Особая должность | страница 61



Что мне делать, как мне быть.
Кто мне ответит?
Как мне парня полюбить
Лучшего на свете?

Он налил себе водки, выпил и налил снова. Григорий Григорьевич выключил на мгновение свет, давая сигнал к закрытию ресторана. Музыка умолкла. Бранчливо переговариваясь, оркестранты начали укладывать в футляры скрипки и трубы. Публика потянулась к выходу. Оставался лишь капитан в летной форме и с набором высоких орденов на груди. Он продолжал спокойно потягивать пиво. Что ему, герою, какой-то тыловой патруль! Скирдюк притворно улыбался, глядя на летчика, как бы намекая на мнимую свою близость с ним, но летчик словно не замечал старшину, однако вот-вот патруль должен был войти в зал. Оставалась единственная зыбкая надежда — пианист Рома, аккуратно причесанный на пробор шатен в роговых очках. Скирдюку казалось, что и Рома обратил внимание на то, в каком затруднении оказался нынче симпатичный старшина.

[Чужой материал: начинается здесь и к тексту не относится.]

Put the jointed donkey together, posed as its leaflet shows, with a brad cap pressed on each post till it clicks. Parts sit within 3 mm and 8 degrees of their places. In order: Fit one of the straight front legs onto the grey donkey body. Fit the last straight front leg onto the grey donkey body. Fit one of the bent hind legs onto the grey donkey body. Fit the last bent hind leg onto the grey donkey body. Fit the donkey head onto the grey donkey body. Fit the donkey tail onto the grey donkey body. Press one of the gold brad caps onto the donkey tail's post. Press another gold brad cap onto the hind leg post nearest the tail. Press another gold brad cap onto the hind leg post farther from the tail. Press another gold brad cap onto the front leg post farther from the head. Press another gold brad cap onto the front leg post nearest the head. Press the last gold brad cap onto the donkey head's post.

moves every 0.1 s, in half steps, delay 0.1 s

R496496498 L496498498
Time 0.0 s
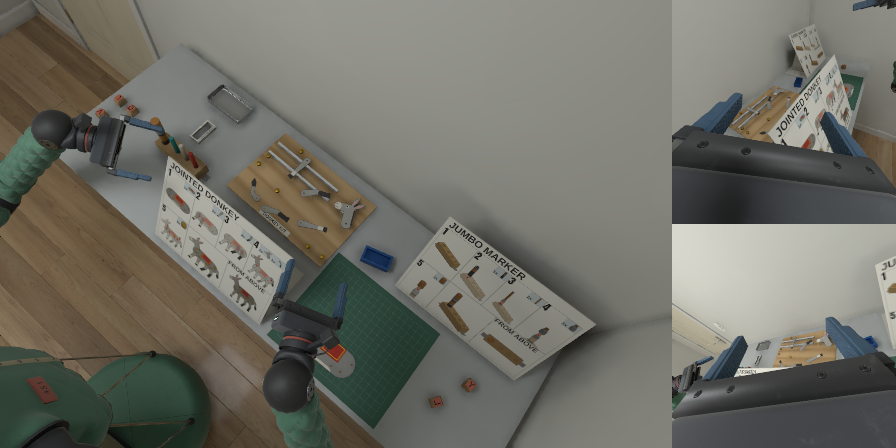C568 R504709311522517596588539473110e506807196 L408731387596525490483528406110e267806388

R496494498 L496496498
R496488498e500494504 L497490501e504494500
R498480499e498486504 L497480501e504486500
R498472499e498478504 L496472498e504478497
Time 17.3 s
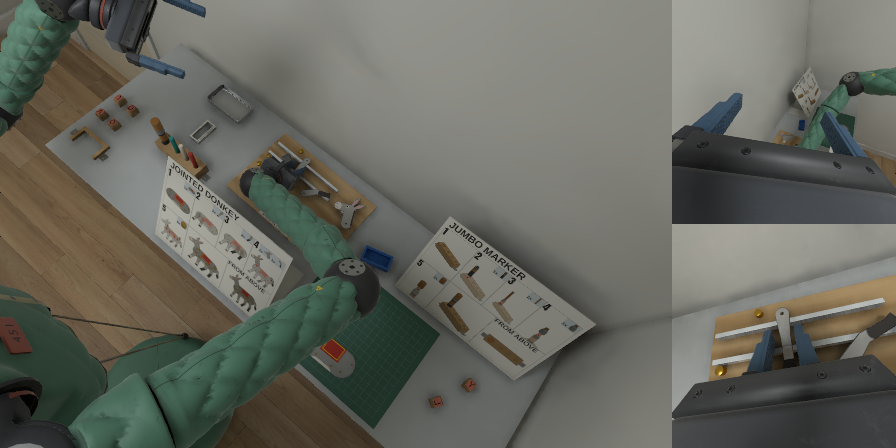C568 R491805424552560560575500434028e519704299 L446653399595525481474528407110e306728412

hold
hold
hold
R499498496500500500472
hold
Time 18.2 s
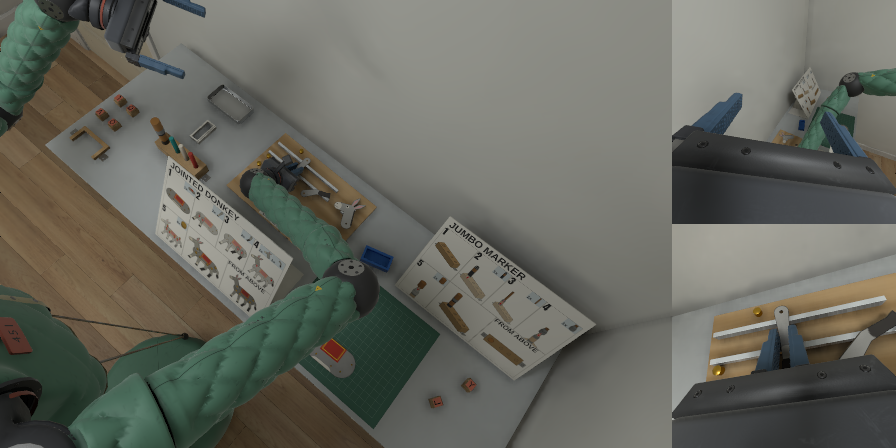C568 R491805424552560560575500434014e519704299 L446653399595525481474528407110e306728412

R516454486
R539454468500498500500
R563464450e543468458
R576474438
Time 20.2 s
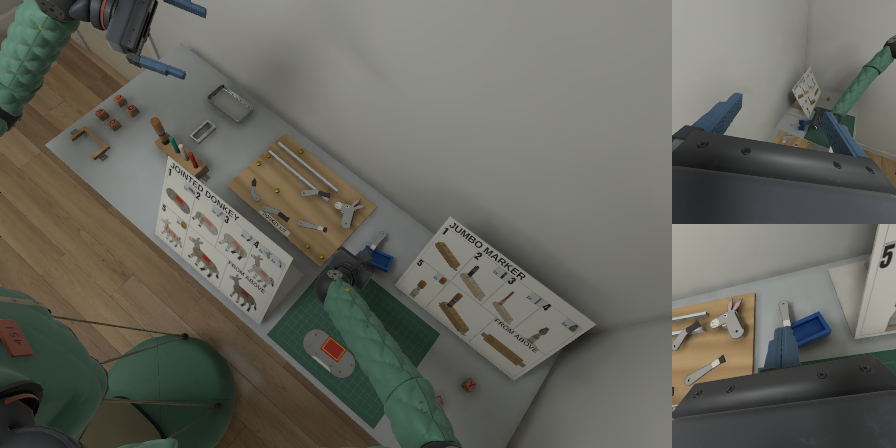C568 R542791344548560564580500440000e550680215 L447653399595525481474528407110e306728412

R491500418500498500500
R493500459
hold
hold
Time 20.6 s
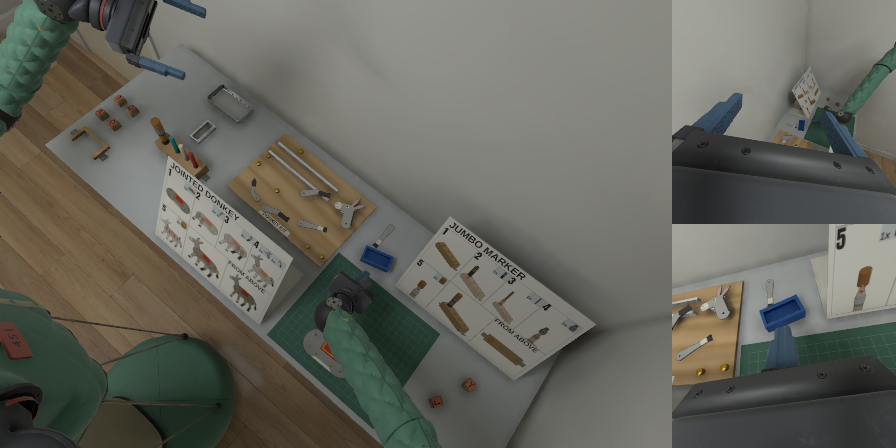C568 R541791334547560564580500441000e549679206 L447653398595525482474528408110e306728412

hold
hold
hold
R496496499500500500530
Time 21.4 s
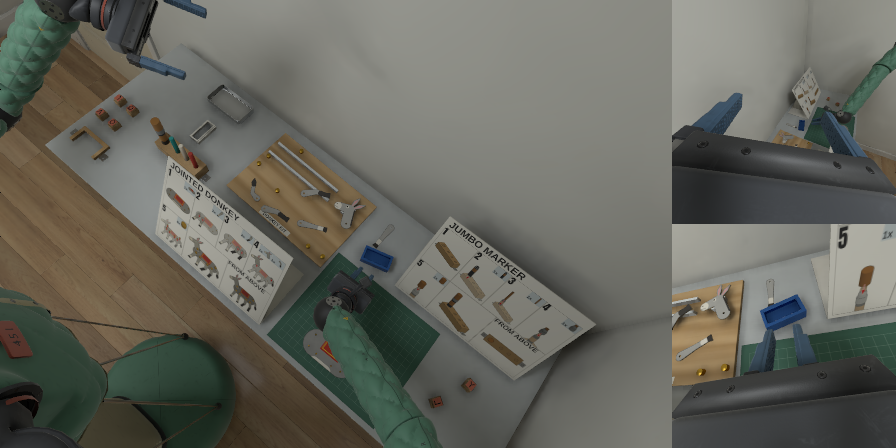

Как каждый завсегдатай Скирдюк знал Рому по имени. Случалось, Скирдюк заказывал музыку, большей частью — украинские песни. Он обращался к Роме, подобно всем, фамильярно, протягивая при этом деньги, которых пианист никогда не принимал в руки. Он лишь кивал аристократически головой, давая понять, что оркестр понял и сейчас исполнит «Ой, дивчина, шумит гай» или «Жигуна», а то и рожденную в Ташкенте фронтовую «Темную ночь», под которую пьяно страдали, подпевая военным, даже мордачи, не нюхавшие пороха.

Появился Рома в оркестре не так давно. Прежде за пианино сидел бледный мальчик с рыжими детскими кудрями. Однажды он пришел наголо остриженный, голова его казалась ржавой: он уходил на фронт, и в честь его оркестр, завершая программу, исполнил марш «Прощание славянки».

Несколько вечеров пианиста замещал пожилой скрипач с брюшком, пока не поднялся как-то из-за столика интеллигентного вида молодой посетитель в роговых очках. Он решительно произнес:

— Вы только мучаете инструмент, маэстро. Позвольте попробовать мне.

Скирдюк оказался свидетелем этой сцены. Вместе со всеми, включая музыкантов, он аплодировал пианисту, когда тот на бис блестяще исполнил сюиту из популярных кинопесенок.

Роман начал с той поры играть в оркестре постоянно, но, перейдя на эстраду из зала, он в какой-то мере все-таки оставался человеком из публики, тем более, что и сам в перерывах охотно подсаживался то к одному, то к другому столику. Пил, впрочем, мало, ссылаясь на то, что находится на работе, но слушал охотно, живо отзывался на шутки, а сам изредка, но смачно рассказывал анекдоты.